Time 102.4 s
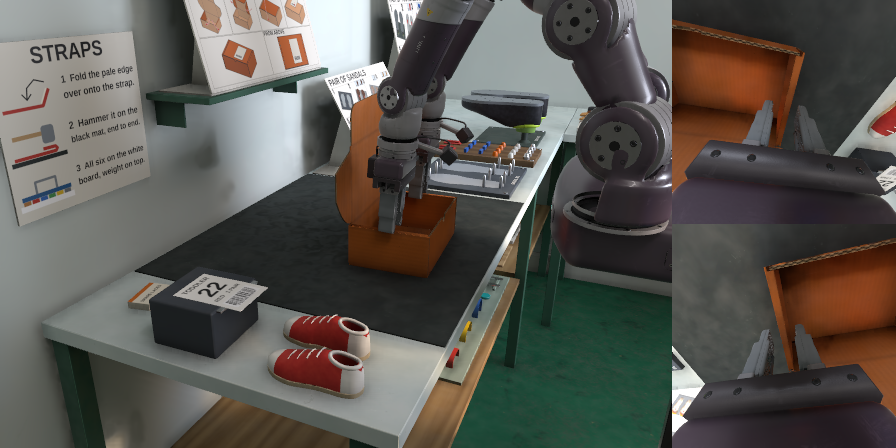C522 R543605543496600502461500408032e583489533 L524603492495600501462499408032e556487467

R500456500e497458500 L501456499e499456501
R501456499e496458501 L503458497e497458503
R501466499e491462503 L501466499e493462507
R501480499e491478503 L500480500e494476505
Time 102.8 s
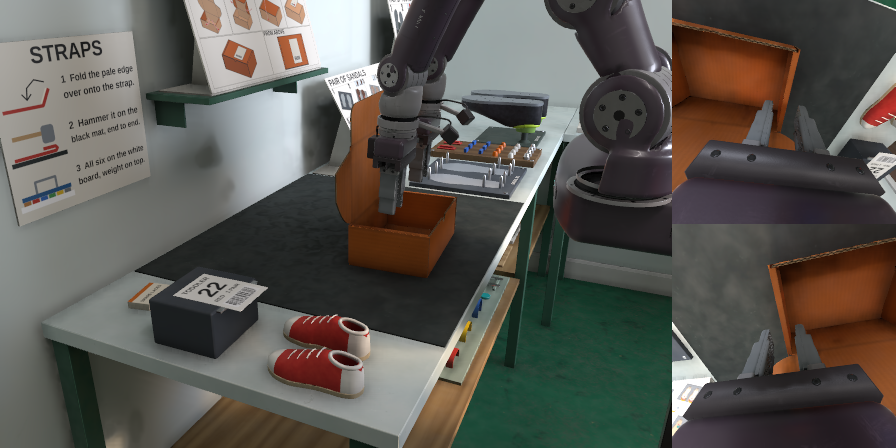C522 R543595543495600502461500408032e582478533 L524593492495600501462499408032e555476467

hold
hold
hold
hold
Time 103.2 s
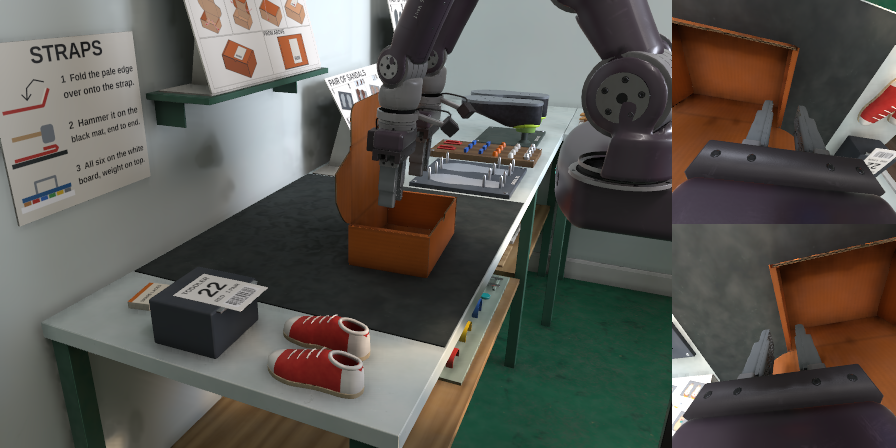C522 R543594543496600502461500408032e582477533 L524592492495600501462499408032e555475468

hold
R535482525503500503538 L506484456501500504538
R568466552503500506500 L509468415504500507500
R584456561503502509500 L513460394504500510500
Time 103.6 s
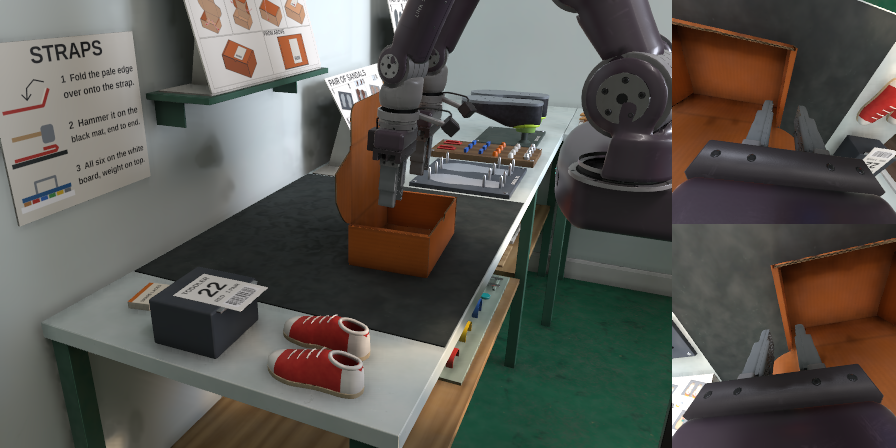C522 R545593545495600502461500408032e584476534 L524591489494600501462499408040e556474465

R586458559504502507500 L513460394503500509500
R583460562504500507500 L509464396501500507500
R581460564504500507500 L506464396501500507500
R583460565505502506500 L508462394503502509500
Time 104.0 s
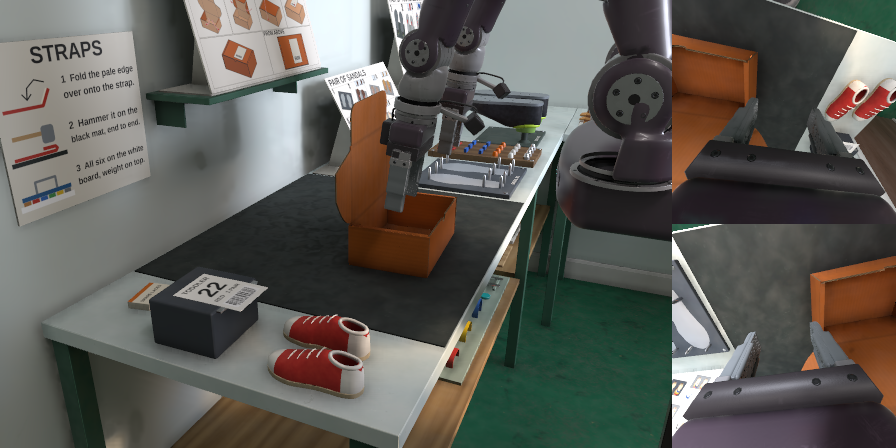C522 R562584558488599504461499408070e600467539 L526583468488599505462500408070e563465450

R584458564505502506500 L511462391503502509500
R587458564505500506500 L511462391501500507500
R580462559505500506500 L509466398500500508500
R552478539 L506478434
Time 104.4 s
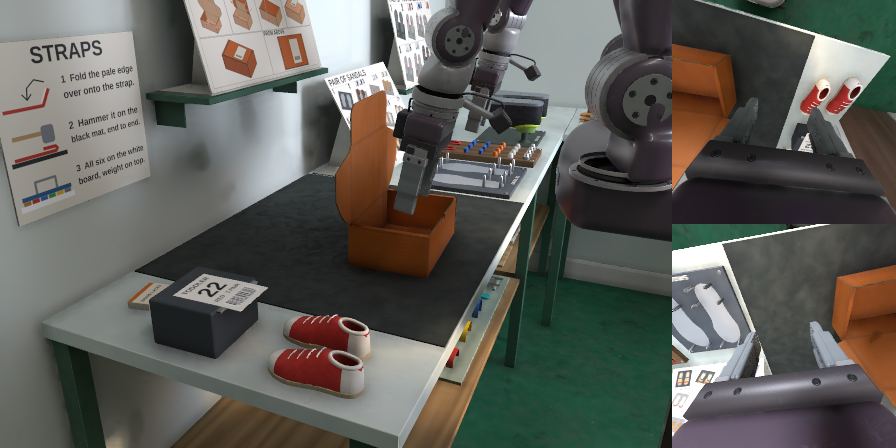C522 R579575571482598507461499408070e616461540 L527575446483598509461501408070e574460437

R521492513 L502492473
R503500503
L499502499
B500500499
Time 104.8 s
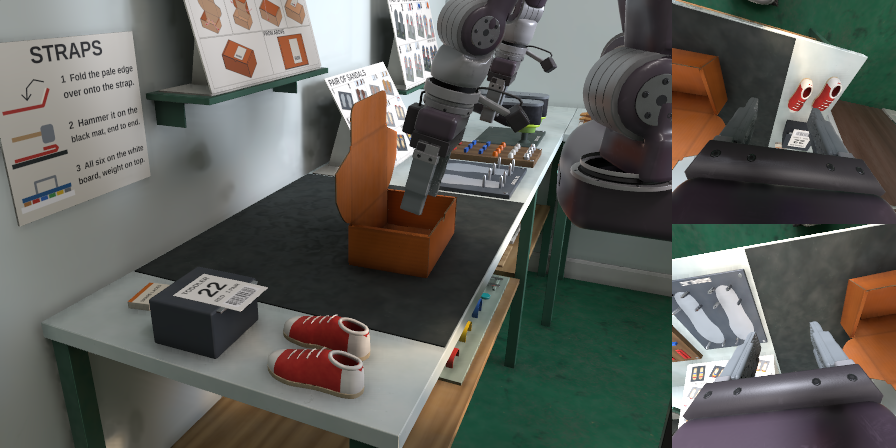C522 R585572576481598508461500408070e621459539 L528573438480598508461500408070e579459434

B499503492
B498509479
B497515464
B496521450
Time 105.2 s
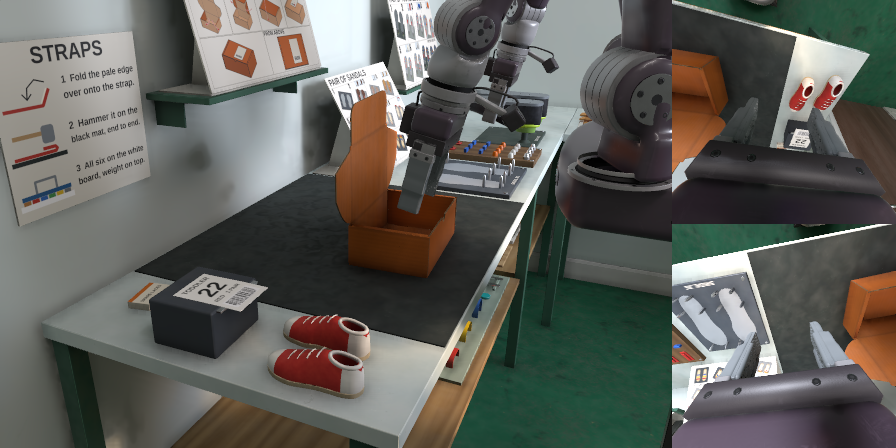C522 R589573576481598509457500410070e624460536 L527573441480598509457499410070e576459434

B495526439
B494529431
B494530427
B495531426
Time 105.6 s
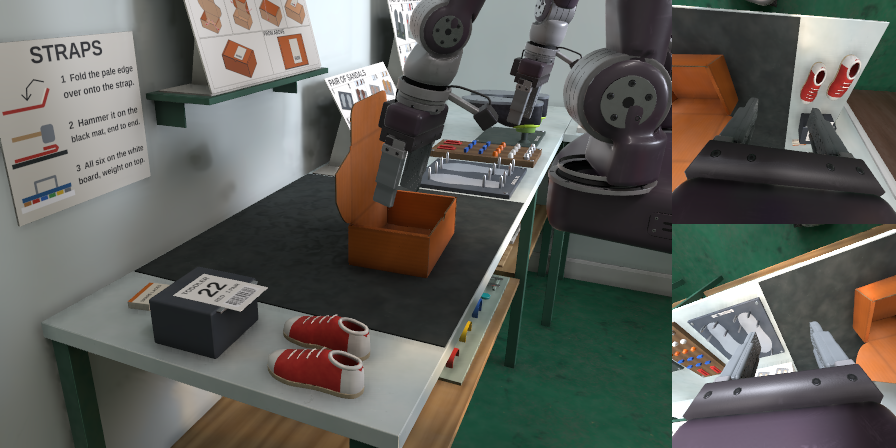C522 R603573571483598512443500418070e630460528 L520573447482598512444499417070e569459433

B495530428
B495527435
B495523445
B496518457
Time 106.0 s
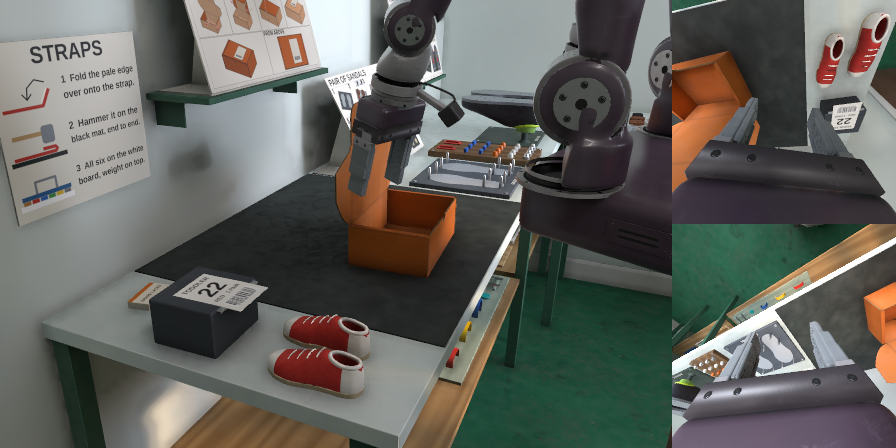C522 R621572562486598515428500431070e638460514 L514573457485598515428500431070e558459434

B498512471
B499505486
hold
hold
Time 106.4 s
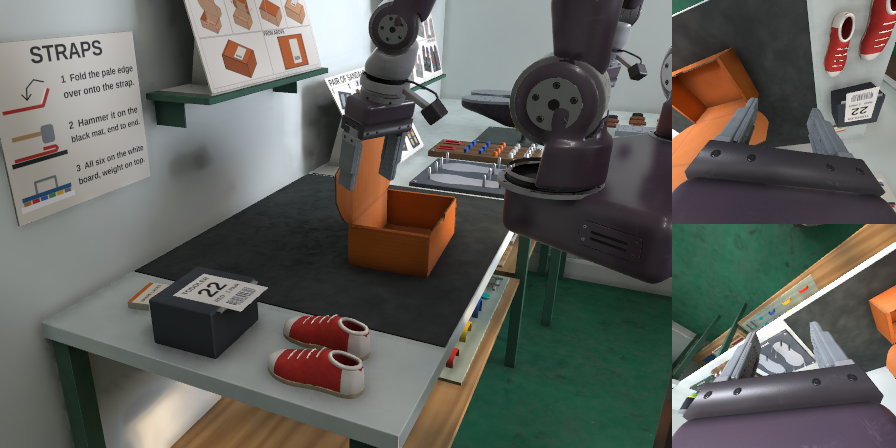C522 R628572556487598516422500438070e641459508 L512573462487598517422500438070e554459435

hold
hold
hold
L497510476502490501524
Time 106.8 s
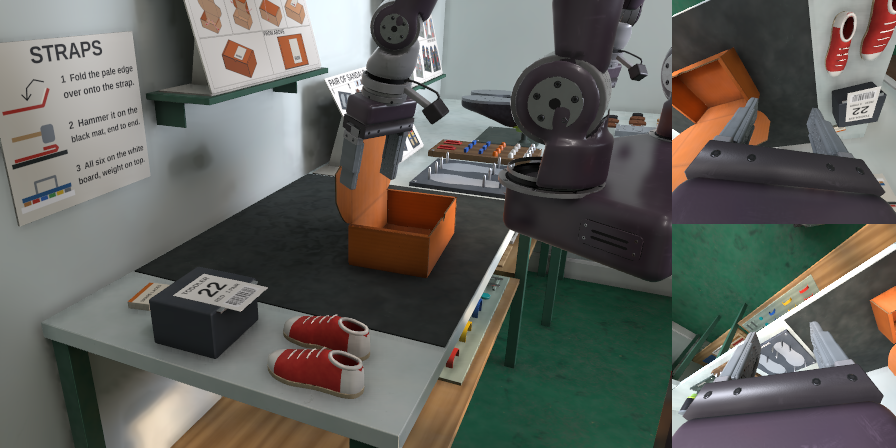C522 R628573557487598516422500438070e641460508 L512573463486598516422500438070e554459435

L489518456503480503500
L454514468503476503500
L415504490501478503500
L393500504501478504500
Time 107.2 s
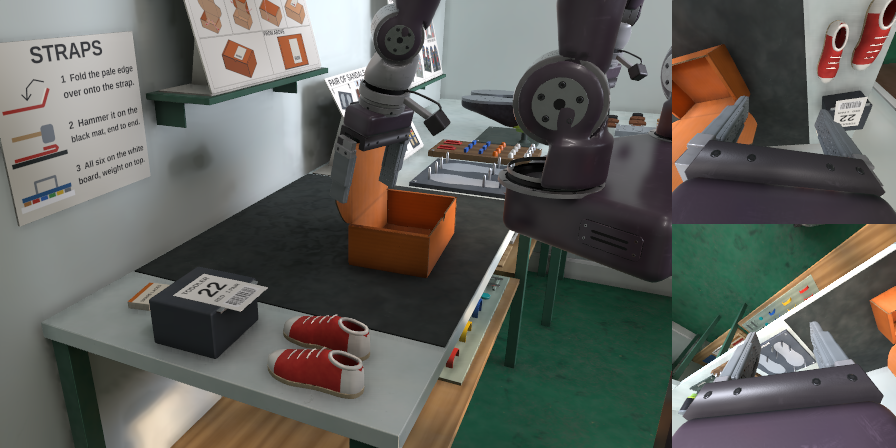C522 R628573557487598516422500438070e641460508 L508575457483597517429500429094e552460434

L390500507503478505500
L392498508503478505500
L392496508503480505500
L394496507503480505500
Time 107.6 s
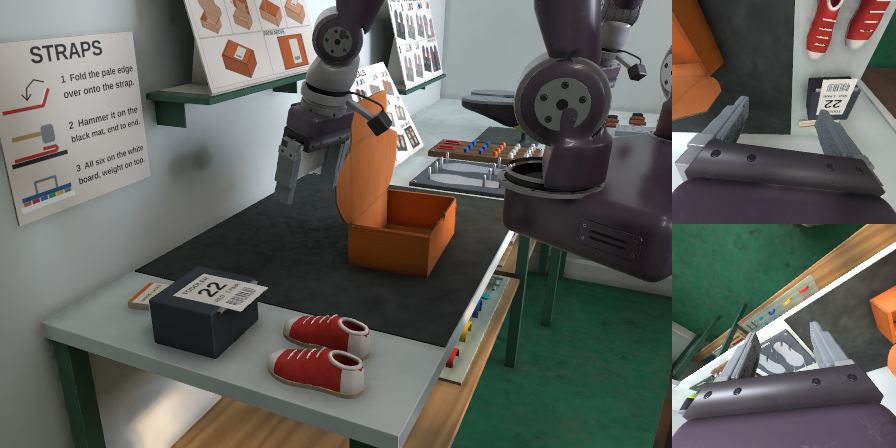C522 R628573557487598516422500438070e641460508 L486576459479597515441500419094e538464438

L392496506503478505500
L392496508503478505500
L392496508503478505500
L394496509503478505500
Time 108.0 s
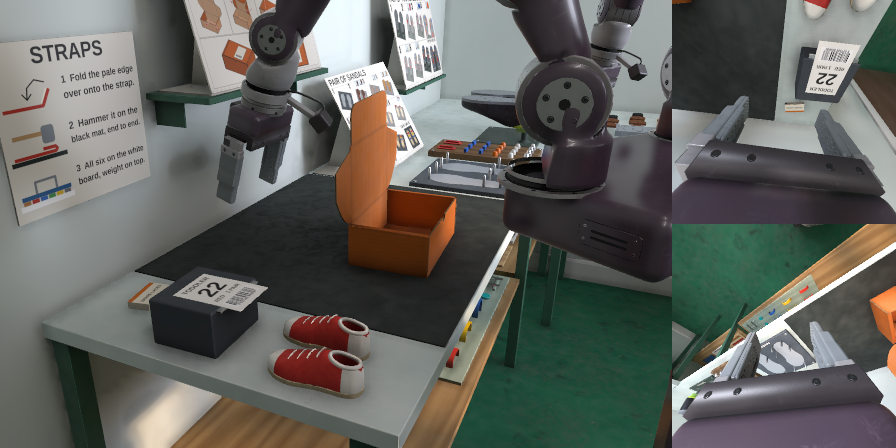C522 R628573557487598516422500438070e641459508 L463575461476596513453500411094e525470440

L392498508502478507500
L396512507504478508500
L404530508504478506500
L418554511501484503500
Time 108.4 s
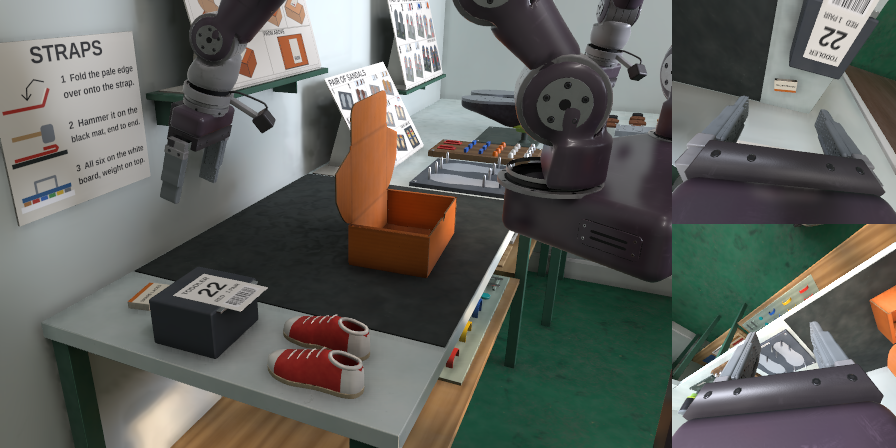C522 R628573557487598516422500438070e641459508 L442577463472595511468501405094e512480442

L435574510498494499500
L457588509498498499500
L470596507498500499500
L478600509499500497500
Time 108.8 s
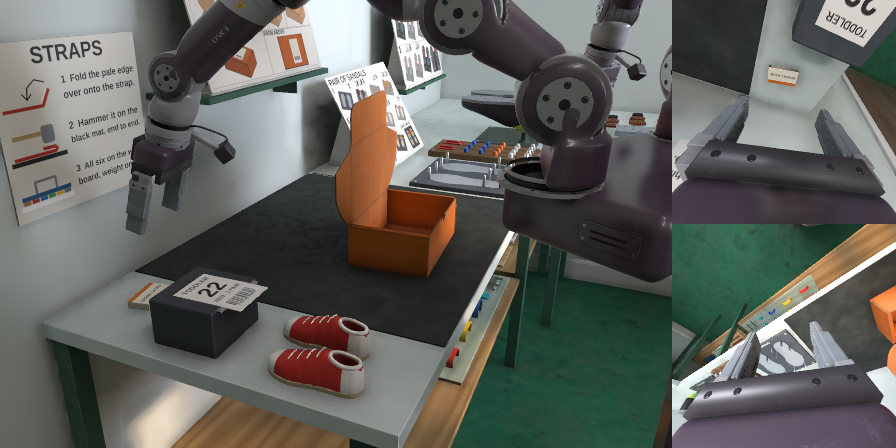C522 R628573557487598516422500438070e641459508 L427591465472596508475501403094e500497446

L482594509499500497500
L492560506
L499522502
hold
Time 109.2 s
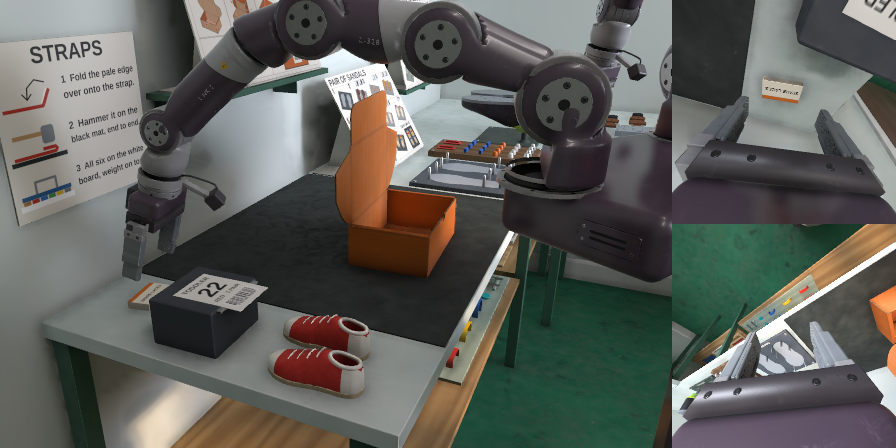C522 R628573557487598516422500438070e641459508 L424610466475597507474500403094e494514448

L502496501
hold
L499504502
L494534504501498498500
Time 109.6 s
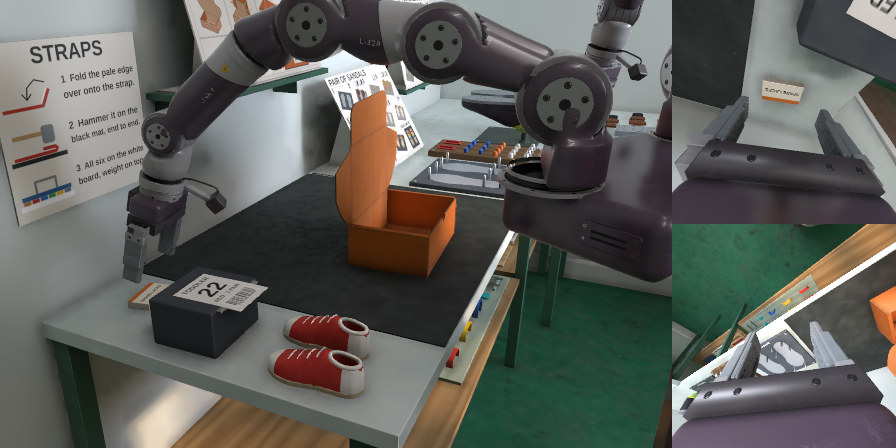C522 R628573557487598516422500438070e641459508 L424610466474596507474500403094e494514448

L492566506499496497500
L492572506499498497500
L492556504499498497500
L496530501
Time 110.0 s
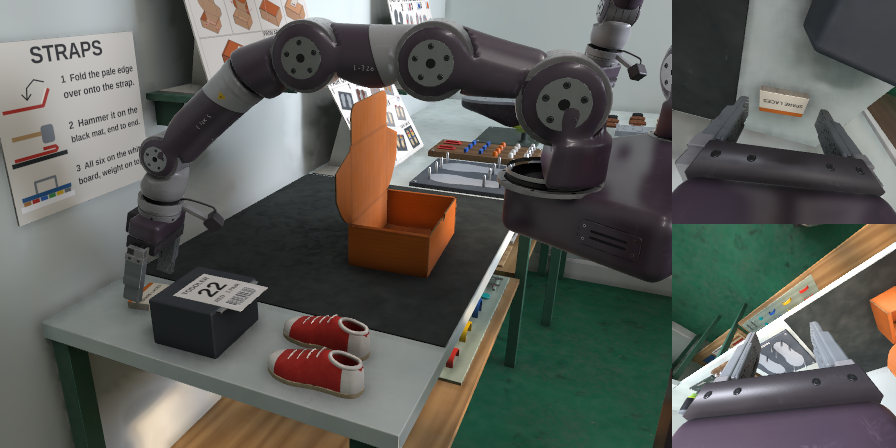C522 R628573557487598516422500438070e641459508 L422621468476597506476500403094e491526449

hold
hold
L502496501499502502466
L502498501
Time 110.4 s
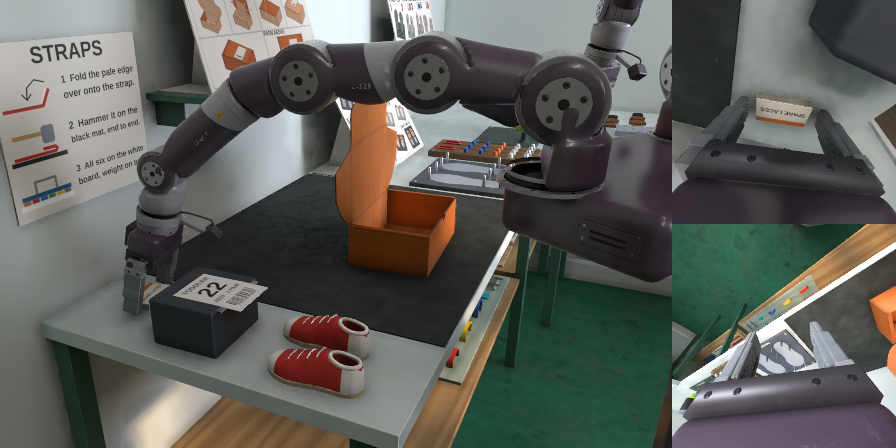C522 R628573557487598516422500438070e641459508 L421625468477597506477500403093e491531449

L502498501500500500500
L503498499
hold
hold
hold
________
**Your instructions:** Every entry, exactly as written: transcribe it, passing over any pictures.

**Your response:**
Time 102.4 s
C522 R543605543496600502461500408032e583489533 L524603492495600501462499408032e556487467

R500456500e497458500 L501456499e499456501
R501456499e496458501 L503458497e497458503
R501466499e491462503 L501466499e493462507
R501480499e491478503 L500480500e494476505
Time 102.8 s
C522 R543595543495600502461500408032e582478533 L524593492495600501462499408032e555476467

hold
hold
hold
hold
Time 103.2 s
C522 R543594543496600502461500408032e582477533 L524592492495600501462499408032e555475468

hold
R535482525503500503538 L506484456501500504538
R568466552503500506500 L509468415504500507500
R584456561503502509500 L513460394504500510500
Time 103.6 s
C522 R545593545495600502461500408032e584476534 L524591489494600501462499408040e556474465

R586458559504502507500 L513460394503500509500
R583460562504500507500 L509464396501500507500
R581460564504500507500 L506464396501500507500
R583460565505502506500 L508462394503502509500
Time 104.0 s
C522 R562584558488599504461499408070e600467539 L526583468488599505462500408070e563465450

R584458564505502506500 L511462391503502509500
R587458564505500506500 L511462391501500507500
R580462559505500506500 L509466398500500508500
R552478539 L506478434
Time 104.4 s
C522 R579575571482598507461499408070e616461540 L527575446483598509461501408070e574460437

R521492513 L502492473
R503500503
L499502499
B500500499
Time 104.8 s
C522 R585572576481598508461500408070e621459539 L528573438480598508461500408070e579459434

B499503492
B498509479
B497515464
B496521450
Time 105.2 s
C522 R589573576481598509457500410070e624460536 L527573441480598509457499410070e576459434

B495526439
B494529431
B494530427
B495531426
Time 105.6 s
C522 R603573571483598512443500418070e630460528 L520573447482598512444499417070e569459433

B495530428
B495527435
B495523445
B496518457
Time 106.0 s
C522 R621572562486598515428500431070e638460514 L514573457485598515428500431070e558459434

B498512471
B499505486
hold
hold
Time 106.4 s
C522 R628572556487598516422500438070e641459508 L512573462487598517422500438070e554459435

hold
hold
hold
L497510476502490501524
Time 106.8 s
C522 R628573557487598516422500438070e641460508 L512573463486598516422500438070e554459435

L489518456503480503500
L454514468503476503500
L415504490501478503500
L393500504501478504500
Time 107.2 s
C522 R628573557487598516422500438070e641460508 L508575457483597517429500429094e552460434

L390500507503478505500
L392498508503478505500
L392496508503480505500
L394496507503480505500
Time 107.6 s
C522 R628573557487598516422500438070e641460508 L486576459479597515441500419094e538464438

L392496506503478505500
L392496508503478505500
L392496508503478505500
L394496509503478505500
Time 108.0 s
C522 R628573557487598516422500438070e641459508 L463575461476596513453500411094e525470440

L392498508502478507500
L396512507504478508500
L404530508504478506500
L418554511501484503500
Time 108.4 s
C522 R628573557487598516422500438070e641459508 L442577463472595511468501405094e512480442

L435574510498494499500
L457588509498498499500
L470596507498500499500
L478600509499500497500
Time 108.8 s
C522 R628573557487598516422500438070e641459508 L427591465472596508475501403094e500497446

L482594509499500497500
L492560506
L499522502
hold
Time 109.2 s
C522 R628573557487598516422500438070e641459508 L424610466475597507474500403094e494514448

L502496501
hold
L499504502
L494534504501498498500
Time 109.6 s
C522 R628573557487598516422500438070e641459508 L424610466474596507474500403094e494514448

L492566506499496497500
L492572506499498497500
L492556504499498497500
L496530501
Time 110.0 s
C522 R628573557487598516422500438070e641459508 L422621468476597506476500403094e491526449

hold
hold
L502496501499502502466
L502498501
Time 110.4 s
C522 R628573557487598516422500438070e641459508 L421625468477597506477500403093e491531449

L502498501500500500500
L503498499
hold
hold
hold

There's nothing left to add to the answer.